Para não gastar, dormia na colônia, onde precisava conviver com animais peçonhentos. As refeições, fazia na casa de um colono e, aos domingos, era convidado pelo gerente, filho de italianos, para uma macarronada.

NA TERRA DO VINHO

Quando percebeu que guardara dinheiro suficiente Vittorio decidiu partir com a família. O destino era o estado de São Paulo. E a cidade, aquela que não lhe saía da cabeça desde a noite no trem, onde ouvira falar da Terra do Vinho. Partiram num caminhão de mudanças, alugado.

A família Cerrone chegou em São Roque no ano de 1953. Vittorio, o filho mais velho, tinha apenas 24 anos e já enfrentara todo tipo de dificuldade.

Cerrone & Cia

Em São Roque, o pai Giuseppe e os filhos mais velhos começaram a trabalhar como pedreiros. E por conta própria. O sonho de trabalho de Vittorio sempre fora no ramo da construção civil. Em pouco tempo, abriram a firma Cerrone e Filhos, na rua São Paulo, onde a família residia. Essa firma foi responsável pela construção de diversas residências da cidade nos anos de 1950.
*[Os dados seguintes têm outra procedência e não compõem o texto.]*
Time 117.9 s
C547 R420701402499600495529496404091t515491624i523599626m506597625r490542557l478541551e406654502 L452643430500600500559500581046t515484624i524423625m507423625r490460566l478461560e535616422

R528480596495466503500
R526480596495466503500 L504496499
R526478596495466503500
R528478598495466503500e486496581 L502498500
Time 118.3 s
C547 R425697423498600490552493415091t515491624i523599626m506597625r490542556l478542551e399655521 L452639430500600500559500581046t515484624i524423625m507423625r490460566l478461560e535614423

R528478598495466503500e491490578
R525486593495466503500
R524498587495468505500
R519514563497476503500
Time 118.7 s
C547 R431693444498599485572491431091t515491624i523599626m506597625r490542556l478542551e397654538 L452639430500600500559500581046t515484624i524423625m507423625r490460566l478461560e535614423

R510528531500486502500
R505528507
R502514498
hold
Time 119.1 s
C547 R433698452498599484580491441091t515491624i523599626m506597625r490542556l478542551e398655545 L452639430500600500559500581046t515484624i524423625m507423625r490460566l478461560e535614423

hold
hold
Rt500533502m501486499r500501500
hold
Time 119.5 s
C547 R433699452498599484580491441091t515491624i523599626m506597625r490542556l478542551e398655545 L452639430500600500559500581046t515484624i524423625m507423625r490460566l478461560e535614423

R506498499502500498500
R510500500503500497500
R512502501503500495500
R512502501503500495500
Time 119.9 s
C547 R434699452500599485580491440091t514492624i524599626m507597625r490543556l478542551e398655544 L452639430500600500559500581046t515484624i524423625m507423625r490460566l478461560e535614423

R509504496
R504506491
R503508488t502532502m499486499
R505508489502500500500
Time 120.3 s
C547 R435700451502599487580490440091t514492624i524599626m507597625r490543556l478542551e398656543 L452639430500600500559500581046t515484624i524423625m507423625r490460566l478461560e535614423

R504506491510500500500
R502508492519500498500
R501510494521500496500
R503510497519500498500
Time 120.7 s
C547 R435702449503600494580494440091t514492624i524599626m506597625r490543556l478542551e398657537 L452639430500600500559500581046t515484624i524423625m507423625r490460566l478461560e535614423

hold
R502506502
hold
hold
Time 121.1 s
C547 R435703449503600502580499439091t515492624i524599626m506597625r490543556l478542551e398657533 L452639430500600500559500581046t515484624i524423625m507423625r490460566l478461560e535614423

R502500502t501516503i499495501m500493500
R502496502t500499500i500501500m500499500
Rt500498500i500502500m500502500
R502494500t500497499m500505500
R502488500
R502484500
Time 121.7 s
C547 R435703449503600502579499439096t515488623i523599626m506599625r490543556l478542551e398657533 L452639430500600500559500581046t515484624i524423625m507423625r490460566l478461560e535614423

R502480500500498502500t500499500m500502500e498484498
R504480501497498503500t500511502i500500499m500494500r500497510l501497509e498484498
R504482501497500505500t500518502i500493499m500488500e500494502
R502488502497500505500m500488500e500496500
A família Cerrone inaugurou, depois, um depósito de materiais de construção na avenida Tiradentes. A firma, já ampliada, passou a chamar-se Cerrone e Cia Ltda. E posteriormente, foi transferida para a avenida Enrico Dell’Acqua.

Vittorio Cerrone, mais tarde, abriria uma nova firma, a Cerrone Materiais de Construção, que empregou dezenas de funcionários são-roquenses.
Quem o conheceu empresário jamais o acreditaria pedreiro.

CIDADÃO SÃO-ROQUENSE

Por seu intermédio, outras famílias de imigrantes italianos instalaram-se em São Roque. Nessa cidade, casou-se com Osmil, uma brasileira, teve quatro filhas e hoje são cinco os seus netos. 

Vittorio Cerrone só voltou à Itália trinta anos depois da partida, quando a emoção transbordou em cada canto revisitado da terra natal, e no reencontro com cada amigo ou familiar que lá ficou.

A casa de pedra, por ele construída naquele sofrido tempo da  Segunda Grande Guerra, quando tinha somente 15 anos, estava lá, como a confirmar a saga dessa família de imigrantes italianos, agricultores da difícil região de Abruzzo, que realizaram, em São Roque, o sonho de fazer a América

Vittorio Cerrone, álbum de família
 
Em 2003, a Câmara Municipal entregou a Vittorio Cerrone o título de cidadão são-roquense. Desnecessário dizer que cidadão são-roquense ele já era desde o momento em que elegeu São Roque para instalar sua família. Já estava escrito naquela noite em que um trem da Sorocabana cruzou essas terras levando um jovem e determinado imigrante italiano.